In the module we presented the Mandelbrot set, which can be generated with the following recursive relationship:

For some complex number c,

Z sub n plus 1 equals z sub n sup 2 plus c. Where z sub zero equals zero.

Recall that if this sequence always stays close to the origin (within 2 units), then the number c is part of the Mandelbrot Set. If the sequence gets far from the origin, then the number c is not part of the set.
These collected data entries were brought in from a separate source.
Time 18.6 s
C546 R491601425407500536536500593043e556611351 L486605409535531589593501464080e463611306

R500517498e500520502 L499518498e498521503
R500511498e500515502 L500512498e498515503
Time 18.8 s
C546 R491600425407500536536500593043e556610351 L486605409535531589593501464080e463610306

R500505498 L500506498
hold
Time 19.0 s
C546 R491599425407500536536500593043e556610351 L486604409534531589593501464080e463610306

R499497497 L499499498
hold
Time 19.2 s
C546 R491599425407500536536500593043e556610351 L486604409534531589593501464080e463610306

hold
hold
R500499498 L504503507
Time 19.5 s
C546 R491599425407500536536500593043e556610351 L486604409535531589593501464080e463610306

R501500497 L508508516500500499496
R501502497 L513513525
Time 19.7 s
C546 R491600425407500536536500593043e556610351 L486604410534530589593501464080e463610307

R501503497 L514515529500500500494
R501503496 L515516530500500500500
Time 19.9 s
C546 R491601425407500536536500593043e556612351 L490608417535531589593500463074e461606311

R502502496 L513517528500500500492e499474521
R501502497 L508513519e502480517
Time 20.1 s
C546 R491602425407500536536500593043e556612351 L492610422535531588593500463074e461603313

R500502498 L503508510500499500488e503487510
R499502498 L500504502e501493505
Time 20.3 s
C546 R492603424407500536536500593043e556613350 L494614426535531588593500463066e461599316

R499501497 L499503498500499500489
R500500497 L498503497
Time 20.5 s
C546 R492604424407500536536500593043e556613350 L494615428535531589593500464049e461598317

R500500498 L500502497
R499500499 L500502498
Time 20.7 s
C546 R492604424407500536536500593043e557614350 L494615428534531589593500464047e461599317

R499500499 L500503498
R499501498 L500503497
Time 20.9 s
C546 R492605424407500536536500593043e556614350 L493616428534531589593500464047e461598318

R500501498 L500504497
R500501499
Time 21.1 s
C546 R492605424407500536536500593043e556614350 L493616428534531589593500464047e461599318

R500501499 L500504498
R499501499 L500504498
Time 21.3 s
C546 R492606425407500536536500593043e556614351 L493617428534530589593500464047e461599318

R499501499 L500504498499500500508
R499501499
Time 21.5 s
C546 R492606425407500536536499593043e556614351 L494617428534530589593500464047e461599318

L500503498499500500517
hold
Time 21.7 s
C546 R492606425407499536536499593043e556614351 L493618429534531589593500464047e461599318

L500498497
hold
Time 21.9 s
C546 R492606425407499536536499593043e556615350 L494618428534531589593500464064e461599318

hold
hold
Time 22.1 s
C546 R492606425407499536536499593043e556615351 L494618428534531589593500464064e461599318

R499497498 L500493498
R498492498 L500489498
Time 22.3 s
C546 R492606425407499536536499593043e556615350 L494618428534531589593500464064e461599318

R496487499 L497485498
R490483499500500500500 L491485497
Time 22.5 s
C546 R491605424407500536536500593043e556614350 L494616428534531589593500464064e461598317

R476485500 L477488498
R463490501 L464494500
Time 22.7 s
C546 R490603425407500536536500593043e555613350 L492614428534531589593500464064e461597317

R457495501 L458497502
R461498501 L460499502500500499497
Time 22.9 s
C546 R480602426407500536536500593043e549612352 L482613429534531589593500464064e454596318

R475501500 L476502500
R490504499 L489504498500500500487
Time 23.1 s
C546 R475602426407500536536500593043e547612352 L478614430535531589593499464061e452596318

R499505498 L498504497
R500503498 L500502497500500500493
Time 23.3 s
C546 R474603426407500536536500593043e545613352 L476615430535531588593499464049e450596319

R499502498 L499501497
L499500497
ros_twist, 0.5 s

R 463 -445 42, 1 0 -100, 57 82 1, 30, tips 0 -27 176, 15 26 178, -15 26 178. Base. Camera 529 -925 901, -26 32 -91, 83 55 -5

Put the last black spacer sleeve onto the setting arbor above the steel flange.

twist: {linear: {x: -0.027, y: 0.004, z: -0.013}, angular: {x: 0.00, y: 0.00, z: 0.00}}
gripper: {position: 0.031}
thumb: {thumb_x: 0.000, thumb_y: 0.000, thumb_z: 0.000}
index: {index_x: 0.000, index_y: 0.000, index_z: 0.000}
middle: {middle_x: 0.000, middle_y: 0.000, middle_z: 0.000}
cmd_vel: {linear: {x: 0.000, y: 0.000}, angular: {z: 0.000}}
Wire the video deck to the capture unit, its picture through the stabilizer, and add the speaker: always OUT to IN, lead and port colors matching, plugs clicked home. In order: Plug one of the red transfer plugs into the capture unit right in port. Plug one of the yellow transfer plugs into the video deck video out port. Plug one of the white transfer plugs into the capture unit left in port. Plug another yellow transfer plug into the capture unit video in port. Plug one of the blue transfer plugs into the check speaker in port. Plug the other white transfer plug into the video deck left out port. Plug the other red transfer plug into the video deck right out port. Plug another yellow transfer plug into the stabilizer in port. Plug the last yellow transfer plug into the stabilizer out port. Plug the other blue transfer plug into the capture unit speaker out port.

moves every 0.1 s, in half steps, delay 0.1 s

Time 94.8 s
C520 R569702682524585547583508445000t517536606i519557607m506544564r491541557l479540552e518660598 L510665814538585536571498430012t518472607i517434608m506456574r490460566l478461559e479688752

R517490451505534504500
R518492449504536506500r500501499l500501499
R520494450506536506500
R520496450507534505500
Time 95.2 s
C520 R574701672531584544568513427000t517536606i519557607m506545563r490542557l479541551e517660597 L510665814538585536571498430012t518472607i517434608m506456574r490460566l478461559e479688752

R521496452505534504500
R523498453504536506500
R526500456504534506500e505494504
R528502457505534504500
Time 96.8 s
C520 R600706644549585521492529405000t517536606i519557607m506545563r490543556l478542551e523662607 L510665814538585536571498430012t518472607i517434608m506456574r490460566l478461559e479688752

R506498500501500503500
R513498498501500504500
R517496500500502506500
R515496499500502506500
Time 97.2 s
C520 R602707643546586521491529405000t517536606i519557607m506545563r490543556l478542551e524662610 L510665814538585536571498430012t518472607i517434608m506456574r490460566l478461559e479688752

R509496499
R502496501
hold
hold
The outcome of testing whether c is in the set is predictable. Some sequences exhibit behavior that is not predictable. For example, have you ever been frustrated that the weather report called for clear skies, and you were caught without a rain coat? Weather models are based on systems of equations that exhibit chaotic, or unpredictable behavior, making weather prediction a gamble.


For this discussion, find another example of a system that exhibits chaotic, unpredictable behavior.  Follow the rubric below to post your findings for the class.

This assignment is required and worth up to 20 points.

Grading Criteria Points Possible
The system:

  • Is the system used to model real-life behavior?
  • What variables define the system?
  • Is it a unique system instead of a copy of a classmate’s posting?
The strategies:

  • What makes the system chaotic?
  • Are the variables correctly identified?
The presentation:

  • Is the system explained well?
  • Is the explanation of what makes the system chaotic clear?
  • Are the appropriate terms used?
Your responses:

  • Did you post at least two responses?
  • Did you explain how the examples helped you better understand chaos and chaotic systems?
  • Did you ask questions for clarification or make suggestions on how to change or improve the original application posting or any other follow-up postings?